The Court must view the Complaint in the light most favorable to the Plaintiffs and should not dismiss it merely because the Court doubts that the Plaintiffs will be able to prove all of the necessary allegations. Bennett v. Berg, 685 F.2d 1053, 1058 (8th Cir.1982). Thus, a motion to dismiss is likely to be granted "only in the unusual case in which a plaintiff includes allegations that show on the face of the complaint that there is some insuperable bar to relief." Fusco v. Xerox Corp., 676 F.2d 332, 334 (8th Cir.1982). With this standard in mind, the Court turns to an examination of the Plaintiffs' Complaint.

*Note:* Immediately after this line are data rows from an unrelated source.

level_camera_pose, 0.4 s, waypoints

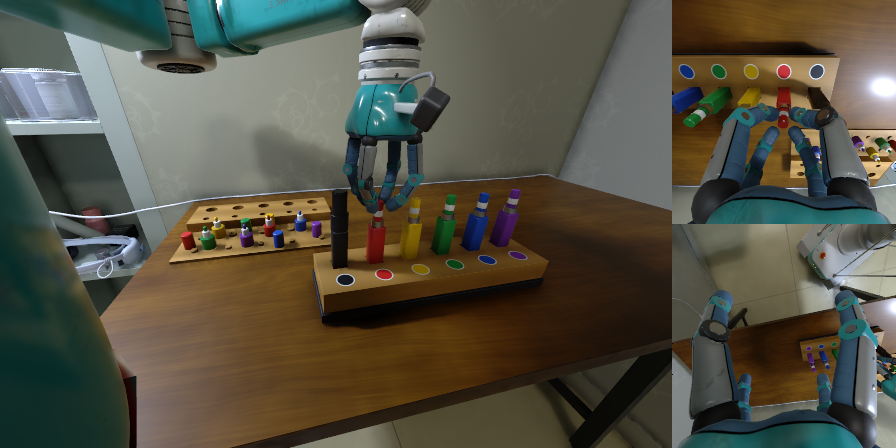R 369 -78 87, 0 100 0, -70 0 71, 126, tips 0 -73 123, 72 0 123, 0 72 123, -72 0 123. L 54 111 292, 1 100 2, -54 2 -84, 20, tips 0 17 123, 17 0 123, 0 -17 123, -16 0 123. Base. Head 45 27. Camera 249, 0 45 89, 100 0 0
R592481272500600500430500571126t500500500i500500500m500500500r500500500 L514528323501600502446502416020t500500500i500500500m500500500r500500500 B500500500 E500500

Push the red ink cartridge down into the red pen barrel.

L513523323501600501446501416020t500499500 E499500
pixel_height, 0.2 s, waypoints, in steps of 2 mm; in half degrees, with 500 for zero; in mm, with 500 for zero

The five-count Complaint begins with an introduction that alleges the Defendant colluded with venues to impose monopoly prices, colluded with venues and promoters to boycott performers who resisted its monopoly power, and unlawfully acquired its competitors. The Plaintiffs outline their knowledge of Ticketmaster's operating procedures and propose a definition of the relevant market and market actors. The market description shows that a ticketing system for large-scale popular-music events exists because Ticketmaster approaches venues and contracts to handle their ticket sales.